Se presume que quien aparezca como propietario o usufructuario de un bien lo aprovecha económicamente en su propio benefició''.

Un recto entendimiento de esta norma indica que la presunción de usufructo por parte del titular de un bien, admite prueba en contrario y que para efectos tributarios el aprovechamiento económico, potencial o real, en beneficio del contribuyente, es lo que distingue la “posesión''''. De ahí puede deducirse que para efectos tributarios vale más la explotación real (la posesión material en términos civilistas) que la titularidad jurídica. De otra manera no podrían someterse a gravamen las rentas obtenidas en actividades ilícitas o con bienes obtenidos en igual forma, ni sería gravable la venta de cosa ajena en cabeza de quien aprovechó el ingreso, sino del dueño.

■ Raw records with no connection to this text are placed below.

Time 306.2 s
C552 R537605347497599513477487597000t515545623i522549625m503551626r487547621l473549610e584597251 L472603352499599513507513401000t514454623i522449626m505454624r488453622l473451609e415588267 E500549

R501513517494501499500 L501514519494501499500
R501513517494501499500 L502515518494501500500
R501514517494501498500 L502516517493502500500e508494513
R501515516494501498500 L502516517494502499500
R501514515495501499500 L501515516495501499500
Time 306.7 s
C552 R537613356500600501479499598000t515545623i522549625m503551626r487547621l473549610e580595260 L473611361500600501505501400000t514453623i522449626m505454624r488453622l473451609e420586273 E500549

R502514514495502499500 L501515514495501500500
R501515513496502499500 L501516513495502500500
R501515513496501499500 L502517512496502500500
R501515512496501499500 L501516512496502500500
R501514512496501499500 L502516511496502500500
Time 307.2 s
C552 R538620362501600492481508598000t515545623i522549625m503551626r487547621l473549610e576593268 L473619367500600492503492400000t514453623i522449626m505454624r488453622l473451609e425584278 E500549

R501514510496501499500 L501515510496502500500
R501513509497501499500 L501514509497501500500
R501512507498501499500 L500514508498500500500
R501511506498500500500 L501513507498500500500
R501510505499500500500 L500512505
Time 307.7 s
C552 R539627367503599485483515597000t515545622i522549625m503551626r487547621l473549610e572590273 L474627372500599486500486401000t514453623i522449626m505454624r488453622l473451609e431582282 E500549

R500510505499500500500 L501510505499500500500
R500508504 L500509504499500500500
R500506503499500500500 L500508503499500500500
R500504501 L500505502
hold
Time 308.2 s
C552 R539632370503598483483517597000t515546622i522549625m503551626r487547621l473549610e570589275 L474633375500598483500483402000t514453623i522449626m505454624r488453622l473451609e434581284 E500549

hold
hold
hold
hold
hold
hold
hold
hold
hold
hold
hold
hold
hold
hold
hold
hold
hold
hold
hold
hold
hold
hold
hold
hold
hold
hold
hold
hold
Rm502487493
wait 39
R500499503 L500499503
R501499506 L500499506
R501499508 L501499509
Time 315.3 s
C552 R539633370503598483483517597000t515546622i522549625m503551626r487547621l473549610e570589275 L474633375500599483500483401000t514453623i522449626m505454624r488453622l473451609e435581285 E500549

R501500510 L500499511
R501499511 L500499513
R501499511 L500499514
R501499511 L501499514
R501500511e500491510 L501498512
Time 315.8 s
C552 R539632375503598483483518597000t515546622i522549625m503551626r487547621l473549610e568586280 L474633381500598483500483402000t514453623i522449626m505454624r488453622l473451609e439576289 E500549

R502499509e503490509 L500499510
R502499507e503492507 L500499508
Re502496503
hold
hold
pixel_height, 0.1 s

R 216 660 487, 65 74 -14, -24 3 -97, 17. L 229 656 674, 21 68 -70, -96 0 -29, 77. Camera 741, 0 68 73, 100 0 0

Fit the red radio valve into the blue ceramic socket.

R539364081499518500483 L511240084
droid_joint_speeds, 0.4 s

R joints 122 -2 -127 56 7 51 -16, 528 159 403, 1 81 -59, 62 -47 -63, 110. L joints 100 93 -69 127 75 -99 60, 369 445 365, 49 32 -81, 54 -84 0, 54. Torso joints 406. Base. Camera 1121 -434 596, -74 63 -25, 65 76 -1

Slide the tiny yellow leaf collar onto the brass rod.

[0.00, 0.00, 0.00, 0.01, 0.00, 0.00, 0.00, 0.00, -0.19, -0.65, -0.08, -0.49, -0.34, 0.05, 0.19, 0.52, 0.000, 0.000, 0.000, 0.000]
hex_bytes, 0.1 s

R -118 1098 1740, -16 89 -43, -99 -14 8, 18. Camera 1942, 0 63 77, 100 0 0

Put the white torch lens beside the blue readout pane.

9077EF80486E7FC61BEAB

Se observa en todo el proceso de análisis y crítica contable que los funcionarios en su afán de mostrar la falta de titularidad en la documentación, lo que lograron fue resaltar y confirmar la utilización física y real de la cebada francesa por parte de la compañía revisada y no por sus titulares en la documentación.

En consideración a lo expuesto se acepta este costo por valor de $ 131.322.720».

(Sentencia de noviembre 1º de 1991. Expediente 0203. Consejero Ponente: Dr. Jaime Abella Zárate).